Others, meanwhile, are paving the way for assembling the sequence fragments generated by next-generation sequence analysis methods. Susan Reslewic of the University of Wisconsin, Madison, discussed the use of optical mapping for haplotype analysis. Her team is collaborating with Michael Waterman at the University of California, Los Angeles, to develop new computational methods to align the DNA fragments generated by optical mapping onto a reference genome for further analysis.
Christian Haudenschild of Lynx Therapeutics discussed another approach to genome sequencing. Although the company’s MPSS (Massively Parallel Signature Sequencing) technology has largely been used for gene-expression analysis, Haudenschild said that the company, soon to merge with Solexa, wants to start applying it to genome sequencing.
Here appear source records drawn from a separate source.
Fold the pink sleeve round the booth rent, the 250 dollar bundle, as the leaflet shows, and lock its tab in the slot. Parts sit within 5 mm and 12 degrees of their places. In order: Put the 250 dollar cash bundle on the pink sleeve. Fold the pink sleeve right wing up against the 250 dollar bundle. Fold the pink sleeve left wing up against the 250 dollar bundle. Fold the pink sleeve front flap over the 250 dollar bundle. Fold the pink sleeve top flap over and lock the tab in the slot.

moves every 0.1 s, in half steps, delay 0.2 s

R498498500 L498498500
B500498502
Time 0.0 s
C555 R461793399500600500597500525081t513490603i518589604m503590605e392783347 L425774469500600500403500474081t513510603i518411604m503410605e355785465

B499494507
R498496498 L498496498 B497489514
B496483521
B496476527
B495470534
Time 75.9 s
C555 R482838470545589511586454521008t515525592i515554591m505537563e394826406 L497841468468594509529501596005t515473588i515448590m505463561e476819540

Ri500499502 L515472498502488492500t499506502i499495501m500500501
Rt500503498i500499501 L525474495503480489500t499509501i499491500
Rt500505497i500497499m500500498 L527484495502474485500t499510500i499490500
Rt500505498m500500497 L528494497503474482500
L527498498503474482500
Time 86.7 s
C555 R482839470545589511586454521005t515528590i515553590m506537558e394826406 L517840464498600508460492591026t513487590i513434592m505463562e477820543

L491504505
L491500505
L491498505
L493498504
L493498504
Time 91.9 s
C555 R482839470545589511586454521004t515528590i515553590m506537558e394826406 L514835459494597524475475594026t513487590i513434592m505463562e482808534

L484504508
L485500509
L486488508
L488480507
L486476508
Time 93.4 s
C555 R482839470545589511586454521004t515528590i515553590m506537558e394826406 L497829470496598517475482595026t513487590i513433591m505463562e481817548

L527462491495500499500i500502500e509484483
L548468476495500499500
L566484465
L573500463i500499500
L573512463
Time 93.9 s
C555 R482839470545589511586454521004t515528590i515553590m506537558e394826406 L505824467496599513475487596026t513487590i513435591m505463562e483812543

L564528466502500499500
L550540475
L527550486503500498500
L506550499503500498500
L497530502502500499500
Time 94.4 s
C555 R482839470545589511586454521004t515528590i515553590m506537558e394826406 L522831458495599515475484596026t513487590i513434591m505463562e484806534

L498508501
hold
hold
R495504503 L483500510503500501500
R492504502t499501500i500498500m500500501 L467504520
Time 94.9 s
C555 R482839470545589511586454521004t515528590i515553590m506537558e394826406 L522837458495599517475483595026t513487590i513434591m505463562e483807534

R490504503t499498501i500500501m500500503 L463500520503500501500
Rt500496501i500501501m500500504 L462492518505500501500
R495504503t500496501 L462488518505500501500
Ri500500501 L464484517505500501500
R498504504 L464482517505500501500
Lynx is developing a new version of MPSS in which DNA is cloned directly on glass slides rather than beads, which will increase the throughput of the approach by a factor of 10. Lynx has begun to develop methods for assembling the very short reads of around 20-25 base pairs that MPSS generates. The problem, Haudenschild said, is that the assembly process is still very computationally intense.
Lynx is also collaborating with IBM Research to develop statistical methods to eliminate noise from the experimental signal. A joint paper on the method has been accepted to PNAS, and the software — called JuMPSStart — will be freely available from IBM upon publication.